(Noob question) Should subclasses be defined in separate modules?

Mike Parker aldacron at gmail.com
Fri Jan 13 06:21:18 UTC 2023


On Friday, 13 January 2023 at 05:17:59 UTC, thebluepandabear 
wrote:
> (Sorry if this is a duplicate.)
>
> If I have the following code inside of a module:
>
> ```D
> class Obj {
>     private {
>         string name = "Hi";
>     }
> }
>
> class ObjDerived : Obj {
>
> }
> ```
>
> Is it best practice to define `ObjDerived` inside another 
> module, since `ObjDerived` can still access the members of 
> `Obj` (since `private` is only applied to modules), or does 
> this go against the intended use of the language?
>
> As a beginner, I am having an extremely tough time 
> understanding why you would want to place these two classes in 
> the same module or even have this intended behavior of 
> `private`. I am coming from Java/Kotlin which are both strictly 
> OO language and have different ways of encapsulation.

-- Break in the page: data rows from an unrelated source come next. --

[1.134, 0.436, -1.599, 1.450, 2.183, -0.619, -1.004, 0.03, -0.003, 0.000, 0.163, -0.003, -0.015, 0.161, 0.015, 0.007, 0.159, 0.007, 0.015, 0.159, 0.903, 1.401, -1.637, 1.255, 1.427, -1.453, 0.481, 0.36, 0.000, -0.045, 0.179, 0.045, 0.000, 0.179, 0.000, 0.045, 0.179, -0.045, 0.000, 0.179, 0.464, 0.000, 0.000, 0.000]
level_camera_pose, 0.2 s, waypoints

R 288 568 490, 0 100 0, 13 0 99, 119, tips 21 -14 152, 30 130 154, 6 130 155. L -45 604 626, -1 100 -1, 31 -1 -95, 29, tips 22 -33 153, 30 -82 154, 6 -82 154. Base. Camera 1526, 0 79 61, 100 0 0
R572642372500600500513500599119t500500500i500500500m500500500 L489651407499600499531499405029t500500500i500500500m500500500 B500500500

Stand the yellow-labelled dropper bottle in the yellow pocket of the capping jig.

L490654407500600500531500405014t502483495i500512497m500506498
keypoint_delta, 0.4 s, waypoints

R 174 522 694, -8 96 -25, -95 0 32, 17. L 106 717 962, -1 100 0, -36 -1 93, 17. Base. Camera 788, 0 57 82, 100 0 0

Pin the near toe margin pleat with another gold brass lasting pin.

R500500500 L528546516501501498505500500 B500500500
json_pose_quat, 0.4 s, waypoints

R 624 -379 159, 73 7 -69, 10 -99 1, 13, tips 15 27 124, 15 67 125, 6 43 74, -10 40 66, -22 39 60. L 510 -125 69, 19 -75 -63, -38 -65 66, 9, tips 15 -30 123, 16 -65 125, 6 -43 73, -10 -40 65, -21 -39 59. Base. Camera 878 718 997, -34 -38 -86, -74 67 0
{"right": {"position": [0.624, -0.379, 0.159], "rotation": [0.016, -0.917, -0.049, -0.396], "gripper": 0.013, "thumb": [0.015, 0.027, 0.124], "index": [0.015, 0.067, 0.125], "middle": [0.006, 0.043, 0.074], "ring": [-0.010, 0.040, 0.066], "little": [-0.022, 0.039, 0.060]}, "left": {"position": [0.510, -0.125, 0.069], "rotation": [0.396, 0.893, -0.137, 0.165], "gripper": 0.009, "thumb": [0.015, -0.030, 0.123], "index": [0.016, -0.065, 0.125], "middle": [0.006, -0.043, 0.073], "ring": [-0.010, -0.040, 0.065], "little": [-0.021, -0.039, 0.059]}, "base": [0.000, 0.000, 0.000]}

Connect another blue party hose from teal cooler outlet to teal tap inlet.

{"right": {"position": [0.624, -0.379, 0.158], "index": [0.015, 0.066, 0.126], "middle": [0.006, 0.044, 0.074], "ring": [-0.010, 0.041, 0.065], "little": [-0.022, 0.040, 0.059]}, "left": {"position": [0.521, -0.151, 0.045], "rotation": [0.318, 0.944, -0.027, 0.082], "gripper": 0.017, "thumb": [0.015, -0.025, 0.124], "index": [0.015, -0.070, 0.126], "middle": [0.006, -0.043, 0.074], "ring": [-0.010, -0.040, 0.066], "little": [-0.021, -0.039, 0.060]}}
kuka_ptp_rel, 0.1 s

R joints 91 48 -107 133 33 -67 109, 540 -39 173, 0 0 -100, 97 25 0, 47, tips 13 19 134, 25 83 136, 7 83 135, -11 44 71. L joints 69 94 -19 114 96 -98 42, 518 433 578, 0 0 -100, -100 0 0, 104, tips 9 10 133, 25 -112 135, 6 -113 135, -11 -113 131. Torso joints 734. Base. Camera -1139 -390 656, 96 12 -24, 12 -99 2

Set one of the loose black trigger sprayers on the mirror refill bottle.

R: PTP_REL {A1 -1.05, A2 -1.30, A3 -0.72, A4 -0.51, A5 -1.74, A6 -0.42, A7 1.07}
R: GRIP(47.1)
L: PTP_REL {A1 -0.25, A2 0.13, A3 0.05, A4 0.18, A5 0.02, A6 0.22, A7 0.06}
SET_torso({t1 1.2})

The short answer: just think of a module as a way of grouping 
related objects and functions. If it makes sense to you for 
`ObjDerived` to have access to the internals of `Obj`, then keep 
them in the same module. If it doesn't, then put it somewhere 
else.

The long answer: there's no one-size-fits all here. For a short 
program, a script let's say, just dump everything in one module 
and be done with it. For a program you're writing for your own 
use, do whatever you feel comfortable with, even if you plan to 
open source it.

For something you're writing for others to use, like a library, 
then the first priority is to think about what the public facing 
API should look like. From that perspective, does `ObDerived` 
belong in the same module, or is it unrelated enough to go into a 
different one?

If it does fit in the same module, then that can be enough. It is 
for me. I'd stop there. But some people want to go one step 
further and ensure that `ObjDerived` can't access the internals 
of `Obj`. So in that case, you can put them in two separate 
modules and make a `package.d` file to act as the common module 
name for both. I think there are good reasons to do that, but 
most of the time it's just a matter of preference.